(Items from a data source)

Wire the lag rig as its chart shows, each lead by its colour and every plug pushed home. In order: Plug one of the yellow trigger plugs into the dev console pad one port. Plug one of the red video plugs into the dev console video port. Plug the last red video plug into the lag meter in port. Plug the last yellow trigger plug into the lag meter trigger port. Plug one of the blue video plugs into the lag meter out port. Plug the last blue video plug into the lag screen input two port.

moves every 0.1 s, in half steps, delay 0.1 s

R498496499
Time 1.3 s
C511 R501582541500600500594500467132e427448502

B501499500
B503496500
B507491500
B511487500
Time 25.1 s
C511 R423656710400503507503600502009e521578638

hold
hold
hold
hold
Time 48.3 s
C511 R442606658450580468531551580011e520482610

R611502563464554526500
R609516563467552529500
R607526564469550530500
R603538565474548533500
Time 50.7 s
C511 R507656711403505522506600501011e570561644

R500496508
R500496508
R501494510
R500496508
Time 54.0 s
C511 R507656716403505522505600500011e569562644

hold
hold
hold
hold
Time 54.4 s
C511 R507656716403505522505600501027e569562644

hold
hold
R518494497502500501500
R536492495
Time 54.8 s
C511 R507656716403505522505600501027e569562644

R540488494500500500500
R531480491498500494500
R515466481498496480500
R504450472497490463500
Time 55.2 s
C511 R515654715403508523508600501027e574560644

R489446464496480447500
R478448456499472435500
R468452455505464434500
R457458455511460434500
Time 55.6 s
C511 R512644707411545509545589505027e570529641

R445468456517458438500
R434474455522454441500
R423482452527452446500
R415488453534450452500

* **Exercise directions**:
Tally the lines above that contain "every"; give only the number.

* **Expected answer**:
2